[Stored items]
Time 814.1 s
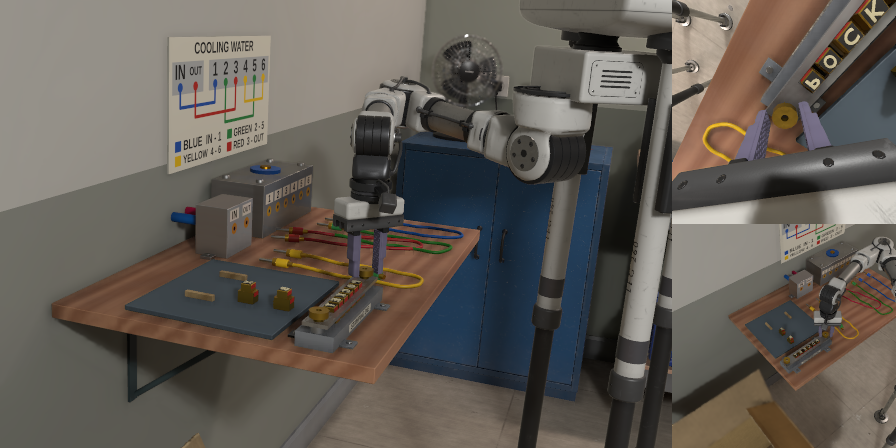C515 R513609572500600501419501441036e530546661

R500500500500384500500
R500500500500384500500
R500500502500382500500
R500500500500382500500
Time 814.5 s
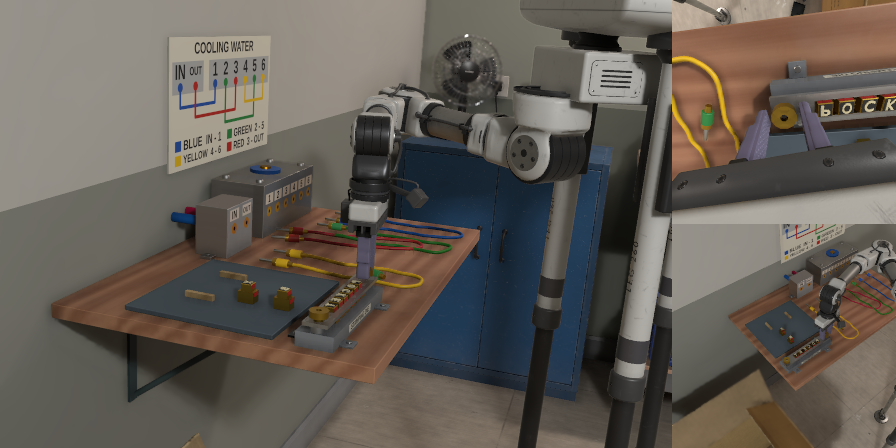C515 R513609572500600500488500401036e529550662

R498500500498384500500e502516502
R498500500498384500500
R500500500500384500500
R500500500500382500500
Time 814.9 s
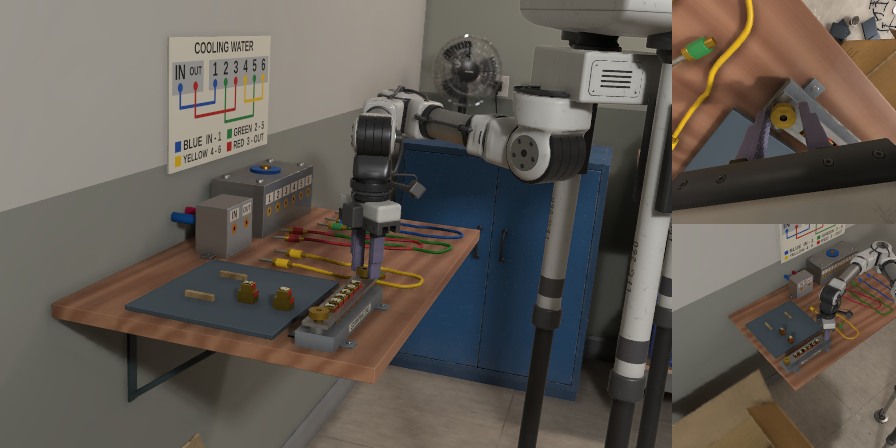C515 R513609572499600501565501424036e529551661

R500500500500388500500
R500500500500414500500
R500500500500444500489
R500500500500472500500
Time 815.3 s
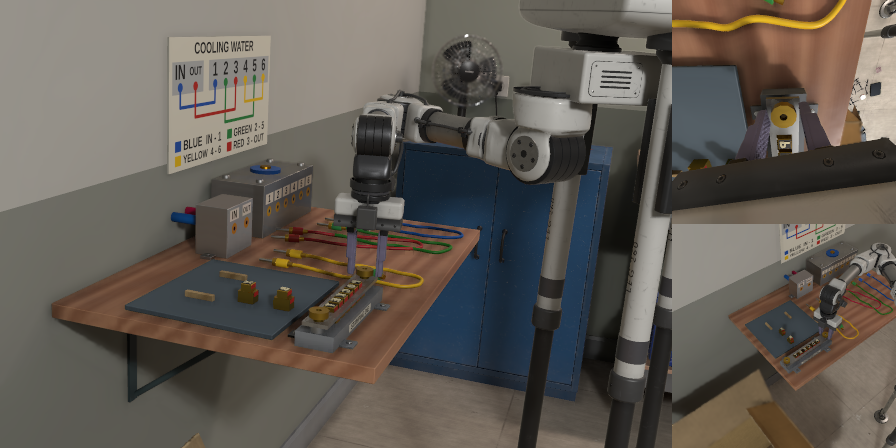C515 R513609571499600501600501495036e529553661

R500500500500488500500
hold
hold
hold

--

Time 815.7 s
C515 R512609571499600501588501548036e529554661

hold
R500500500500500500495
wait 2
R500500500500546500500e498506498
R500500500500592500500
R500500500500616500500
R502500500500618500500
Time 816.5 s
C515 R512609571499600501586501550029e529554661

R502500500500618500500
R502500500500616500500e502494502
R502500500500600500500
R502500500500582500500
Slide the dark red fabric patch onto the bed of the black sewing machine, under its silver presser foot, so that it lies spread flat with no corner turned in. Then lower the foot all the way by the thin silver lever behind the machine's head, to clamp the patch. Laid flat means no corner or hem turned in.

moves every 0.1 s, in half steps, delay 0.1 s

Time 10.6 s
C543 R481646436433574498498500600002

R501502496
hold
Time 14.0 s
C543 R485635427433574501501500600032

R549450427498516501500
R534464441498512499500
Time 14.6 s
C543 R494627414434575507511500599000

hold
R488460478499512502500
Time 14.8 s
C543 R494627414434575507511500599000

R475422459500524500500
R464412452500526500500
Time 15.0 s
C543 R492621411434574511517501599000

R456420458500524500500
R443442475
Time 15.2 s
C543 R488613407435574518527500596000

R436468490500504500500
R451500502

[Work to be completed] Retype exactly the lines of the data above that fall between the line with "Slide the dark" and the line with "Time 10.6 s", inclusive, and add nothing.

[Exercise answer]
Slide the dark red fabric patch onto the bed of the black sewing machine, under its silver presser foot, so that it lies spread flat with no corner turned in. Then lower the foot all the way by the thin silver lever behind the machine's head, to clamp the patch. Laid flat means no corner or hem turned in.

moves every 0.1 s, in half steps, delay 0.1 s

Time 10.6 s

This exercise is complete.